Es nauseabundo alimentar la desconfianza de los ciudadanos en la llamada “verdad oficial”, que suele ser la de la ciencia, y venderles las chinchorrerías que inventan los magufos

El dinero es importante, no cabe duda, pero no es lo más importante. Es indecente mentir por dinero. Es asqueroso estimular la credulidad, la ignorancia, el fanatismo de la gente, por dinero. Es nauseabundo alimentar la desconfianza de los ciudadanos en la llamada “verdad oficial”, que suele ser la de la ciencia, y venderles las chinchorrerías que inventan los magufos, sea sobre los “chemtrails” de las narices, las ¡peligrosísimas! vacunas, los ovnis, las pirámides de la Antártida y lo que a cualquier ocioso se le ocurra. Equiparar la investigación científica con las incontables chorradas que se saca de la manga la inagotable alucinación humana es tomar a la gente por idiota. Pero convertir eso en un medio de vida, en un espléndido medio de vida, como hace este Jiménez, es ser lo que he dicho antes: un farsante.

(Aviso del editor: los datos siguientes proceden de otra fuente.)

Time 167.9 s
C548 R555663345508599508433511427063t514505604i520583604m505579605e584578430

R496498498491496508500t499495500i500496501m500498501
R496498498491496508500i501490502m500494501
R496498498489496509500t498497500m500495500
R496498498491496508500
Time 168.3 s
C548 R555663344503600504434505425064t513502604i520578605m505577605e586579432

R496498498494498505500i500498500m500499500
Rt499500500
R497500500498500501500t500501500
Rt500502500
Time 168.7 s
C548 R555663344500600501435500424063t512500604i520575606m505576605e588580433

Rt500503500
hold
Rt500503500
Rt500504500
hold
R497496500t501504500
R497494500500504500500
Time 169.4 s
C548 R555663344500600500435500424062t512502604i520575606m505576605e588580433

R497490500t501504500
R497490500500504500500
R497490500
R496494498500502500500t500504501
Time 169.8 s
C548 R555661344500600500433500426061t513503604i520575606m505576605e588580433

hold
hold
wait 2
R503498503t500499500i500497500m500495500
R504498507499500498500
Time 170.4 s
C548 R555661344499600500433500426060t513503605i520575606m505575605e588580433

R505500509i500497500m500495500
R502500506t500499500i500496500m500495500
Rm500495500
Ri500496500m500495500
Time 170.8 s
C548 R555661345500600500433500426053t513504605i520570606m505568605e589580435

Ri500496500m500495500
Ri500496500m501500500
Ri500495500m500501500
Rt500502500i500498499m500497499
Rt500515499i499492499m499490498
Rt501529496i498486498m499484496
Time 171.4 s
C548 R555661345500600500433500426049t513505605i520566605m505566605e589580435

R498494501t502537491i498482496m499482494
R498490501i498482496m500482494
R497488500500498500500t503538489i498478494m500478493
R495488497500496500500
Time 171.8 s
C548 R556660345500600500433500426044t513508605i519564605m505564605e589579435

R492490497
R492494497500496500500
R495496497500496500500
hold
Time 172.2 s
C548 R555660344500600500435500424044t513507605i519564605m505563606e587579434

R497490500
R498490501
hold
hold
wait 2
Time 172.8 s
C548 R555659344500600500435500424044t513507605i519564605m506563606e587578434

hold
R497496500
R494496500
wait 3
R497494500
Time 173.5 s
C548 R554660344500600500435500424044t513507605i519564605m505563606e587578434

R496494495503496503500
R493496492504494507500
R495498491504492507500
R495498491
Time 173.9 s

Si es para desacreditarle a usted y a su espléndido negocio, señor engañabobos, me apunto voluntario ahora mismo al club de los “sirvientes” y/o “serviles”. No lo he hecho antes porque no suelo ver sus programas. Me suben el ácido úrico. Pero esta vez caí, bien es cierto que de chiripa, y me quedé de piedra con su cara dura.

Aunque no sé de qué me extraño. Este jueves, comprobé que tres de las cinco grandes cadenas de televisión generalistas, de alcance nacional, ¡incluida la pública!, tenían conexión en directo con la presentación del libro de Ana Obregón, el que dice que comenzó su difunto hijo y ha terminado ella. Ana Obregón, de antiguo conocida como Antoñita la Fantástica, de la que ya no es fácil saber si es madre, abuela, las dos cosas a la vez, virgo potens, consolatrix afflictorum o refugium peccatorum, pero no cabe ninguna duda de que es una insuperable mercader de sí misma y de cuantos le rodean: en estos pocos meses de culebrón maternofilial le ha sacado a la estrambótica historia de la niña más dinero del que yo habré ganado en toda mi vida.

A veces pienso que tenía razón Shakespeare cuando decía que lloramos al nacer porque venimos a este inmenso escenario de dementes. En fin.